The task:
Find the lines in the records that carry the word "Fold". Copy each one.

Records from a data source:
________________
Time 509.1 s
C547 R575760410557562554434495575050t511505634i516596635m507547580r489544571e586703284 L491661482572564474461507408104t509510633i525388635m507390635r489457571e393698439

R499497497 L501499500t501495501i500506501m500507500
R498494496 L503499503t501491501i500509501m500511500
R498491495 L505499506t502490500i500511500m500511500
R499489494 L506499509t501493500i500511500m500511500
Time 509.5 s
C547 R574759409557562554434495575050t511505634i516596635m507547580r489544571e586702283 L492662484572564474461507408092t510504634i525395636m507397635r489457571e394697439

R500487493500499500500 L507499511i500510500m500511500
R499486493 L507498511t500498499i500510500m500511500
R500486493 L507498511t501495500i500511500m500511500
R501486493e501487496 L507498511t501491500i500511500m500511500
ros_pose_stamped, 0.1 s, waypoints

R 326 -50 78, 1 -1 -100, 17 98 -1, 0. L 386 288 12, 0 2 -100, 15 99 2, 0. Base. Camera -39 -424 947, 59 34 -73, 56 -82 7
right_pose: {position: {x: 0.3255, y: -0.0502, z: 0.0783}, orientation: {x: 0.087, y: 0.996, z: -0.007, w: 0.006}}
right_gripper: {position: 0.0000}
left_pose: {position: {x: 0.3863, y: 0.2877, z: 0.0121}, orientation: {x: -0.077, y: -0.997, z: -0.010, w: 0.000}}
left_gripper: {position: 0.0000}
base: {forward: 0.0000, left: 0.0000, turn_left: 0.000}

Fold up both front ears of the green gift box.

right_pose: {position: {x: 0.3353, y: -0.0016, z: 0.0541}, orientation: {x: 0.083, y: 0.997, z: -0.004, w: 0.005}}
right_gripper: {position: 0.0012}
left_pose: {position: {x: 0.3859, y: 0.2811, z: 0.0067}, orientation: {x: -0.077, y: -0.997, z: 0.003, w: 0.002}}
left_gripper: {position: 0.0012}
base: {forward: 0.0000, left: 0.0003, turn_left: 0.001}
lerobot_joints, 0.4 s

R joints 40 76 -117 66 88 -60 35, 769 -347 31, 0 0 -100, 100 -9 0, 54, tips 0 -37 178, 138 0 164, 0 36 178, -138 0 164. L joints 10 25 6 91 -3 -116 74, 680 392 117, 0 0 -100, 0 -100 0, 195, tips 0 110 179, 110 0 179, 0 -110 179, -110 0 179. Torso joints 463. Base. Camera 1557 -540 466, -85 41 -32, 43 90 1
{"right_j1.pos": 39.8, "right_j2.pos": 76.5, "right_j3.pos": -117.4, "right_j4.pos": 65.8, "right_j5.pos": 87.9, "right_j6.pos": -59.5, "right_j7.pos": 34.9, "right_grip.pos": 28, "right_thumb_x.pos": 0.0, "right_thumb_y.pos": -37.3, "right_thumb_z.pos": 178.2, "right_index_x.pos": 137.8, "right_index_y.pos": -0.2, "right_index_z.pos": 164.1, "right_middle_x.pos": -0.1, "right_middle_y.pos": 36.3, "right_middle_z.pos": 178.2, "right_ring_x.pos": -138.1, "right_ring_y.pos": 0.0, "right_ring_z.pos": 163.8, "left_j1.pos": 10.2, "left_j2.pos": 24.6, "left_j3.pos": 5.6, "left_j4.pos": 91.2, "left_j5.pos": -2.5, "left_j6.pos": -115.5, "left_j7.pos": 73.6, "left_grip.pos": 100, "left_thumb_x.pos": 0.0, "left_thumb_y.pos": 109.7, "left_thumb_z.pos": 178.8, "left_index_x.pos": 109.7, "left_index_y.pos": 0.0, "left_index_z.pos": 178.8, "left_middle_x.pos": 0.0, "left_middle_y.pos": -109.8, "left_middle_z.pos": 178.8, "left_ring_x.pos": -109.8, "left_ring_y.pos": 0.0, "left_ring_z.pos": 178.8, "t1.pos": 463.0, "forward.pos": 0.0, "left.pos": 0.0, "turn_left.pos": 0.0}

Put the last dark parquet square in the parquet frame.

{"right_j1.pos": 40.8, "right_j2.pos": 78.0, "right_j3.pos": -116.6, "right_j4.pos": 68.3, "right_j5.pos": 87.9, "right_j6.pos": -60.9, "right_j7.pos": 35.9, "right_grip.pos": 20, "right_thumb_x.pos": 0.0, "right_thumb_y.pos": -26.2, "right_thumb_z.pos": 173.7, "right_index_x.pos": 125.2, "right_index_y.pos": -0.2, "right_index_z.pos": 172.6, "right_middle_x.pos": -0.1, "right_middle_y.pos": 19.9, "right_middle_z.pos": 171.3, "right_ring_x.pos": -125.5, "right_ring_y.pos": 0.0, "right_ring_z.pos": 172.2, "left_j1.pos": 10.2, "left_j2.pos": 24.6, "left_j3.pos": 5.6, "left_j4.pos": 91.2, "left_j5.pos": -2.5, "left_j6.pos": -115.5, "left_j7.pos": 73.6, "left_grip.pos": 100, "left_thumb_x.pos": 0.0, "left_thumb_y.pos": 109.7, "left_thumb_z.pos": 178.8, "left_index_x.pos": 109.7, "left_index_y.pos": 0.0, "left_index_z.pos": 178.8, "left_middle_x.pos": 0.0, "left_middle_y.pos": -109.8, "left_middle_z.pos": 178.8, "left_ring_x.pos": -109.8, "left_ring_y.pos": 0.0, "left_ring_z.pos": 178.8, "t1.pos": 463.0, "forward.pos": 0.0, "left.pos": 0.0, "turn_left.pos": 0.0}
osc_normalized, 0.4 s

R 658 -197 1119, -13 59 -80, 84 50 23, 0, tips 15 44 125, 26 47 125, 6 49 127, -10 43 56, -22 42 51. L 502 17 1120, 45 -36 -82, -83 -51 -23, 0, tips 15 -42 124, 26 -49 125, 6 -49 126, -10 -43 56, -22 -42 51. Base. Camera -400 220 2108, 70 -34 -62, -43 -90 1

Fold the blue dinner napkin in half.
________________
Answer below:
Fold up both front ears of the green gift box.
Fold the blue dinner napkin in half.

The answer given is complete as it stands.